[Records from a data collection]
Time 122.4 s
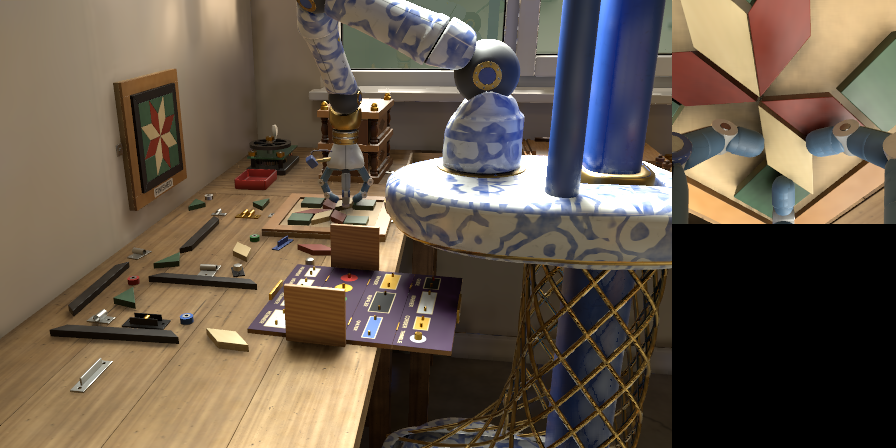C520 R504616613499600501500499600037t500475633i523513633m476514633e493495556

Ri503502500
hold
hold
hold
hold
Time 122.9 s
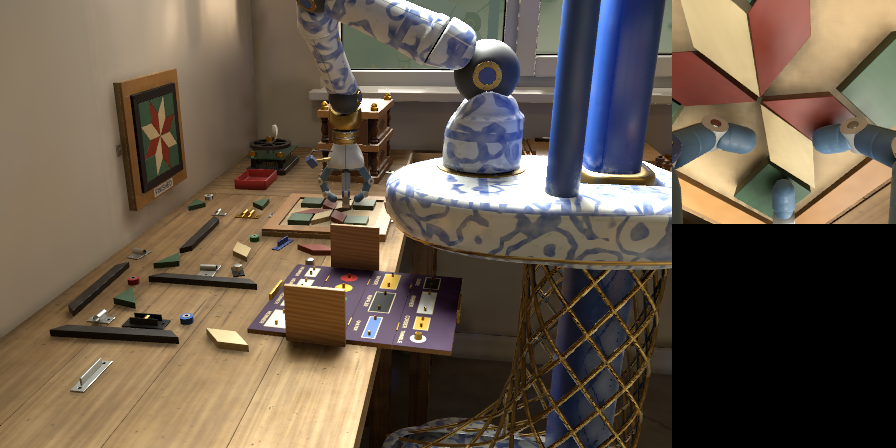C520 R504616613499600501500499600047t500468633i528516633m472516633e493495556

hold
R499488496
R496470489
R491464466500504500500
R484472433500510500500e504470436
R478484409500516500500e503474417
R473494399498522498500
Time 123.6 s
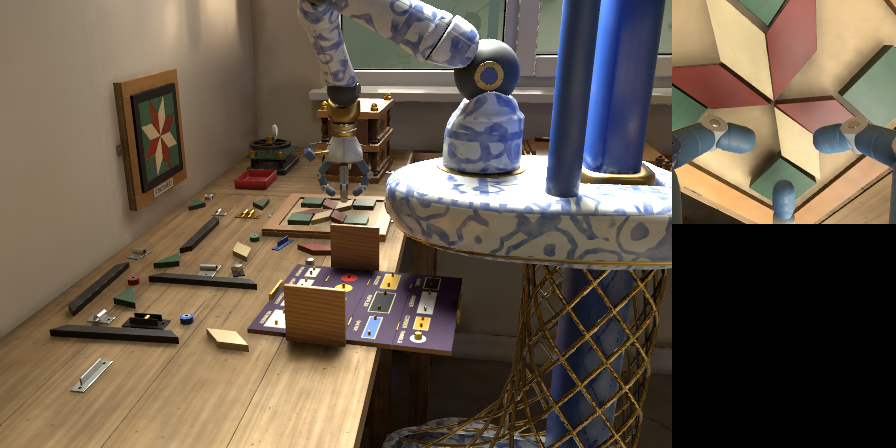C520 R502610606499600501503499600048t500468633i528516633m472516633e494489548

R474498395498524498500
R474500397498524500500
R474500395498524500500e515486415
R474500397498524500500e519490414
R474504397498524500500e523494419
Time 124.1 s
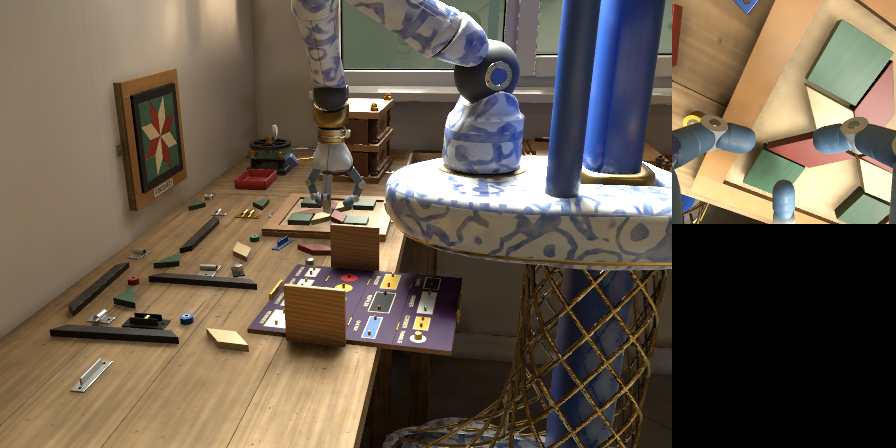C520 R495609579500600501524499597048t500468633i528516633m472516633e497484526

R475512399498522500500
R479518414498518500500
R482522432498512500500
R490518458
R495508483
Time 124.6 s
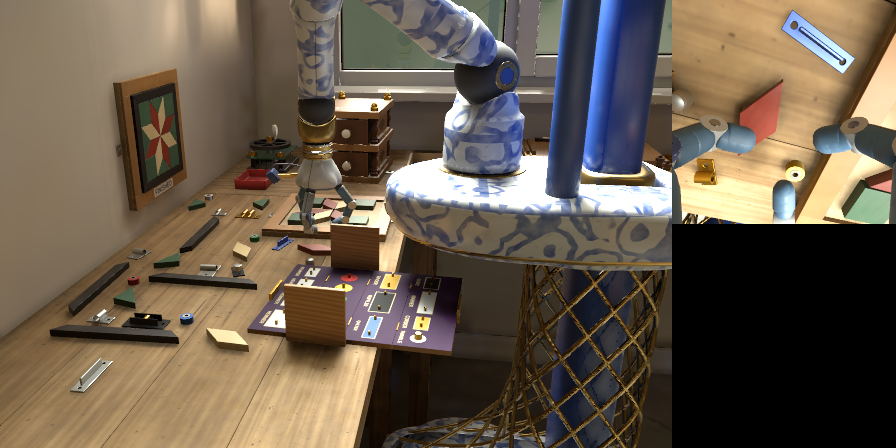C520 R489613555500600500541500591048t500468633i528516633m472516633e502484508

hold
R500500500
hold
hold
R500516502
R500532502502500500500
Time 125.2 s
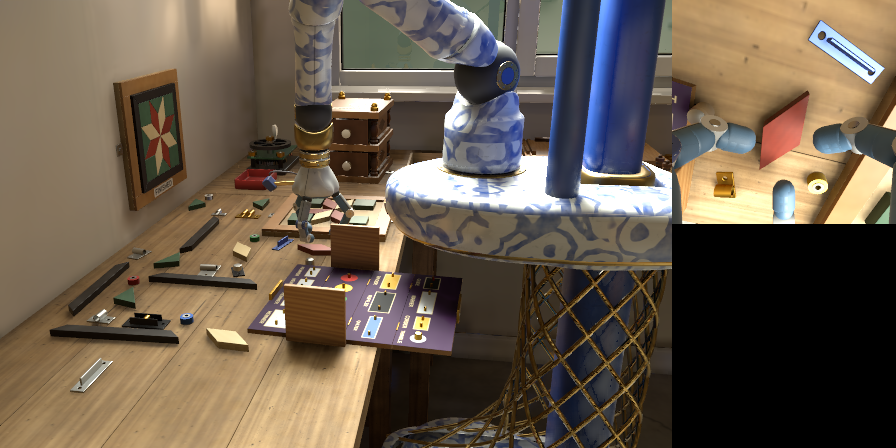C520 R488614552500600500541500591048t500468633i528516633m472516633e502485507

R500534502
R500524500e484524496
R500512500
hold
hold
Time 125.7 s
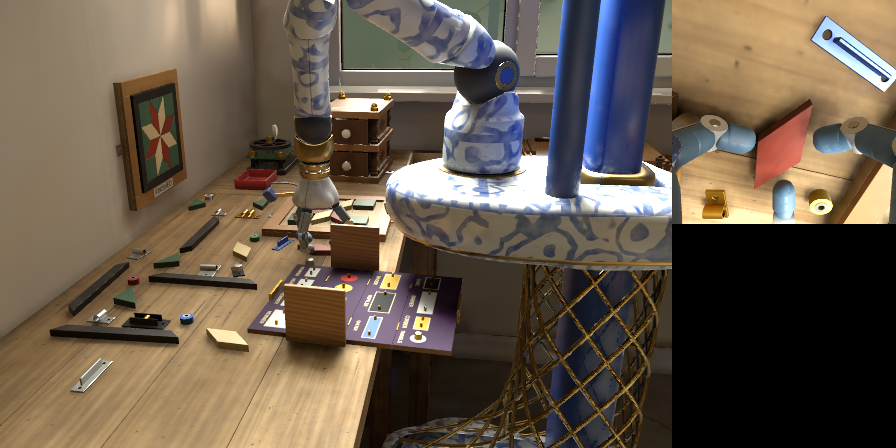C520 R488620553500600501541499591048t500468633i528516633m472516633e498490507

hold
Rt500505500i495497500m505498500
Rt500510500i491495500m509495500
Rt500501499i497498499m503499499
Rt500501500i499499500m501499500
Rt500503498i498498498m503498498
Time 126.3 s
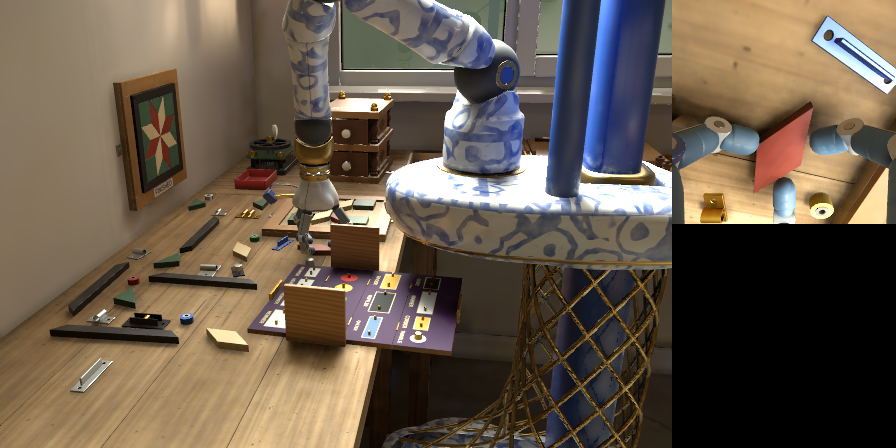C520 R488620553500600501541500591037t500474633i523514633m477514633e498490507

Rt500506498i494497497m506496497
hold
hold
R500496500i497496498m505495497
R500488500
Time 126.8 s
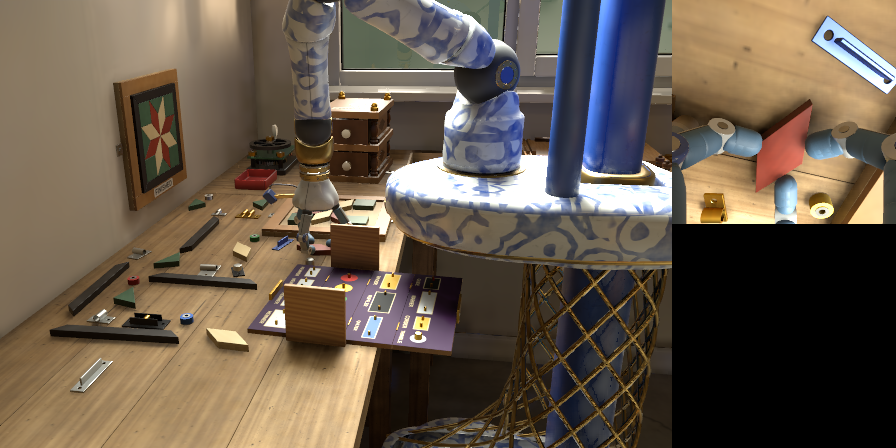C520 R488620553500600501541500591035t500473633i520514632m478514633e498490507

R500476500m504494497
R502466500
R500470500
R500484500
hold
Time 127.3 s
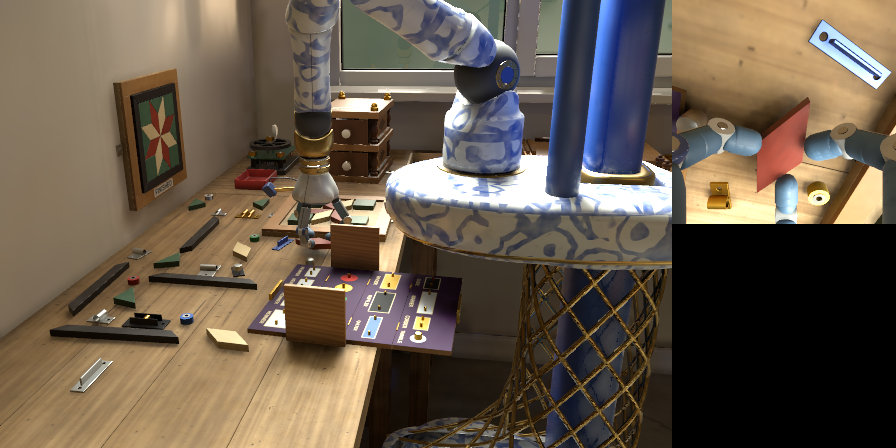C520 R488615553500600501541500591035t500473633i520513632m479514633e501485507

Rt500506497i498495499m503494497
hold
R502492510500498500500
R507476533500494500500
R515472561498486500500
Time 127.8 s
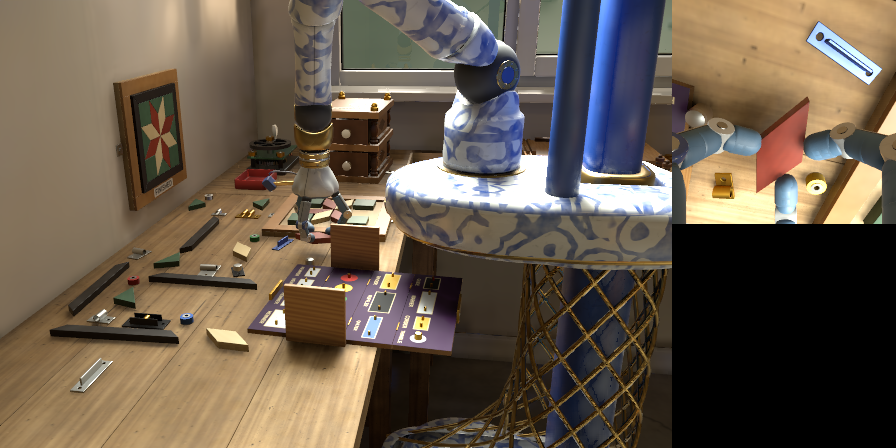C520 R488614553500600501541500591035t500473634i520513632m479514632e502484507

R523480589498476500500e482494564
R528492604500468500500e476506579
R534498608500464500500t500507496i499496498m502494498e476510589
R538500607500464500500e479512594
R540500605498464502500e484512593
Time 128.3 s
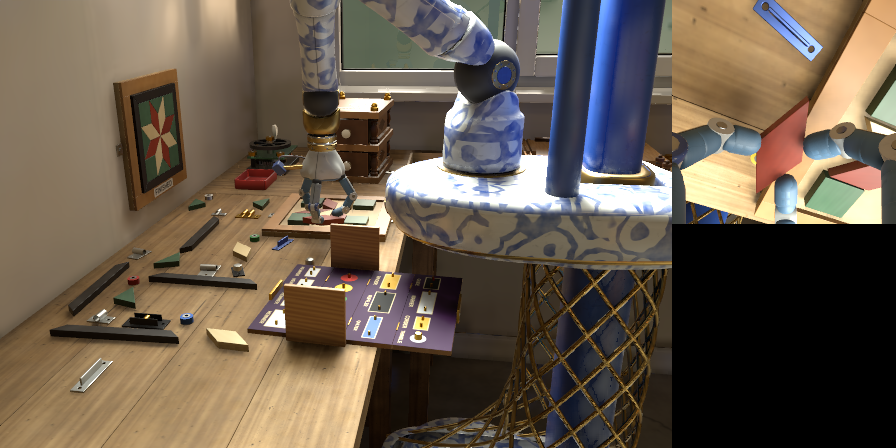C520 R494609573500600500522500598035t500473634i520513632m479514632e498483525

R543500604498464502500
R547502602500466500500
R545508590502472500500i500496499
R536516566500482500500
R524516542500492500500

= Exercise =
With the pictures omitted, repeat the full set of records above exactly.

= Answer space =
Time 122.4 s
C520 R504616613499600501500499600037t500475633i523513633m476514633e493495556

Ri503502500
hold
hold
hold
hold
Time 122.9 s
C520 R504616613499600501500499600047t500468633i528516633m472516633e493495556

hold
R499488496
R496470489
R491464466500504500500
R484472433500510500500e504470436
R478484409500516500500e503474417
R473494399498522498500
Time 123.6 s
C520 R502610606499600501503499600048t500468633i528516633m472516633e494489548

R474498395498524498500
R474500397498524500500
R474500395498524500500e515486415
R474500397498524500500e519490414
R474504397498524500500e523494419
Time 124.1 s
C520 R495609579500600501524499597048t500468633i528516633m472516633e497484526

R475512399498522500500
R479518414498518500500
R482522432498512500500
R490518458
R495508483
Time 124.6 s
C520 R489613555500600500541500591048t500468633i528516633m472516633e502484508

hold
R500500500
hold
hold
R500516502
R500532502502500500500
Time 125.2 s
C520 R488614552500600500541500591048t500468633i528516633m472516633e502485507

R500534502
R500524500e484524496
R500512500
hold
hold
Time 125.7 s
C520 R488620553500600501541499591048t500468633i528516633m472516633e498490507

hold
Rt500505500i495497500m505498500
Rt500510500i491495500m509495500
Rt500501499i497498499m503499499
Rt500501500i499499500m501499500
Rt500503498i498498498m503498498
Time 126.3 s
C520 R488620553500600501541500591037t500474633i523514633m477514633e498490507

Rt500506498i494497497m506496497
hold
hold
R500496500i497496498m505495497
R500488500
Time 126.8 s
C520 R488620553500600501541500591035t500473633i520514632m478514633e498490507

R500476500m504494497
R502466500
R500470500
R500484500
hold
Time 127.3 s
C520 R488615553500600501541500591035t500473633i520513632m479514633e501485507

Rt500506497i498495499m503494497
hold
R502492510500498500500
R507476533500494500500
R515472561498486500500
Time 127.8 s
C520 R488614553500600501541500591035t500473634i520513632m479514632e502484507

R523480589498476500500e482494564
R528492604500468500500e476506579
R534498608500464500500t500507496i499496498m502494498e476510589
R538500607500464500500e479512594
R540500605498464502500e484512593
Time 128.3 s
C520 R494609573500600500522500598035t500473634i520513632m479514632e498483525

R543500604498464502500
R547502602500466500500
R545508590502472500500i500496499
R536516566500482500500
R524516542500492500500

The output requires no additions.